Ex looked across the table at Karen like he’d just seen her for the first time. I felt an uneasy warmth in my chest that might have been pride or fear or something made from both.

“Okay,” I said. “Let’s get to it, shall we?”

Back at the hotel, I called the lawyer while Aubrey got online and poked through real estate websites advertising rentals and houses for sale. The best balance of seclusion and proximity we found was a place in Pearl River, about forty-five minutes away. I printed up directions and tossed Aubrey the keys to the minivan. Twenty minutes later, we were on I-10, passing the Irish Bayou Lagoon and heading out over the wide, empty water of Lake Pontchartrain.

I leaned against the window, the vibration of the engine and the road feeling a lot like being in an airplane. I could feel the first soft breezes of jet lag wafting through my mind. My body felt heavy and slightly ill. Outside, a real wind was kicking up tiny whitecap waves.

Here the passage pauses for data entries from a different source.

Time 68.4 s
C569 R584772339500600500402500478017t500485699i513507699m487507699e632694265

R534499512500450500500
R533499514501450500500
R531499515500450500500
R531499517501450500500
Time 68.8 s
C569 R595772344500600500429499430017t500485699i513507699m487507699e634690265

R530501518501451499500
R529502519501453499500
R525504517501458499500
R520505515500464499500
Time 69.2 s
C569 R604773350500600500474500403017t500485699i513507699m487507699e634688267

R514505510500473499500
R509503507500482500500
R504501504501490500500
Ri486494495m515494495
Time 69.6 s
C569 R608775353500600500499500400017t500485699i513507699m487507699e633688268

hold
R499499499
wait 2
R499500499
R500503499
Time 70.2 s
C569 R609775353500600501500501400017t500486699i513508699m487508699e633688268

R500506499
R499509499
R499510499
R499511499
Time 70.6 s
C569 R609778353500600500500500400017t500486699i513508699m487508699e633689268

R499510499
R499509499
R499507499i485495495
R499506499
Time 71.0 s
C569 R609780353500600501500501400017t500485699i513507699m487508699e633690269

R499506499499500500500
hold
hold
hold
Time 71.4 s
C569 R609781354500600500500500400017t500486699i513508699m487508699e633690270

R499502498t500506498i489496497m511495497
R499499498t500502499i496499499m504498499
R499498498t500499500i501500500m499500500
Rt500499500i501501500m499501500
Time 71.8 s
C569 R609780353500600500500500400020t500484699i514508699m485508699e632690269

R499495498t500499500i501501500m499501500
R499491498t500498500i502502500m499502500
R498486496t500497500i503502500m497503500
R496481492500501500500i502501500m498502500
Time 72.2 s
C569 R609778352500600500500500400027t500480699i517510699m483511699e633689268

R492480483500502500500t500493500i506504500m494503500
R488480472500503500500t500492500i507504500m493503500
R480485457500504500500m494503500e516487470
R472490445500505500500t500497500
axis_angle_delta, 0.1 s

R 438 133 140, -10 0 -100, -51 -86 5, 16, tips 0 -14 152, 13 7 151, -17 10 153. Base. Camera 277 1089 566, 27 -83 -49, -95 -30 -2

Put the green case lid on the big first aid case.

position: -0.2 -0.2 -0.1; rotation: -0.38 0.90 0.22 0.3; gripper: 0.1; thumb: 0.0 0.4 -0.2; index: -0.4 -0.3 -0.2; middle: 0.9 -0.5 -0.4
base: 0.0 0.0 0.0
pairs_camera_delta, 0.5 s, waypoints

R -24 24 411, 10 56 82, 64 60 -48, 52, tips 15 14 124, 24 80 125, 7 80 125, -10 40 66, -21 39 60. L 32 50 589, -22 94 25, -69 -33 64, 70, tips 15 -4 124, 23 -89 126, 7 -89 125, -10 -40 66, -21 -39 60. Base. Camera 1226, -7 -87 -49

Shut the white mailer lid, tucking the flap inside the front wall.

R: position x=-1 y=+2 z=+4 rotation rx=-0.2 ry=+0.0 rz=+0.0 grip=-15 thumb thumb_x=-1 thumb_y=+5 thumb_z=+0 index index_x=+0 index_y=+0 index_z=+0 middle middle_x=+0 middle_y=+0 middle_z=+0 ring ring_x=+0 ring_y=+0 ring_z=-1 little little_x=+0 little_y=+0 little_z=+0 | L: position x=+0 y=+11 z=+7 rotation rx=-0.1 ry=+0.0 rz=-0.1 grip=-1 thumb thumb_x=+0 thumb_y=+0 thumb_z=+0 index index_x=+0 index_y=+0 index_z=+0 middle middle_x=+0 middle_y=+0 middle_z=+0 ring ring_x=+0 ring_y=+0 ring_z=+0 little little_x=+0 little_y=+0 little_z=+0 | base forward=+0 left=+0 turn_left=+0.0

This was the same water that had swamped the Lakeview house. It looked calm now, silty and greenish in the cool of the coming evening. Hundreds of pilings and wide sections of concrete showed where the damaged southbound bridge was being rebuilt. I wondered if this might be part of the mystery of violence; the way something could look so calm and peaceful, right up until it didn’t.

In my hazy state of mind, the thought seemed bigger than this particular water, this particular bridge. I felt like it applied everywhere. A little old lady with a tripod cane who puked out a needle-toothed demon. A favorite uncle who, on his death, turned out to be more than I’d ever known. A simple, physical attraction to a good-looking man with what my mother would have called a kind mouth that turned into a night of sex, a mass of guilt, and a set of divorce papers that I still hadn’t told Aubrey about.

I must have sighed, because Aubrey looked over at me, concerned.

“Hey,” he said. “You doing all right over there?”

“I was just thinking about what Karen said,” I lied. “The whole thing with the rider taking over people’s minds. About how Mfume loved it by the end. I just don’t get that.”

“There’s a fair amount of precedent,” Aubrey said. “Not in vertebrates, particularly. But wasps, caterpillars…”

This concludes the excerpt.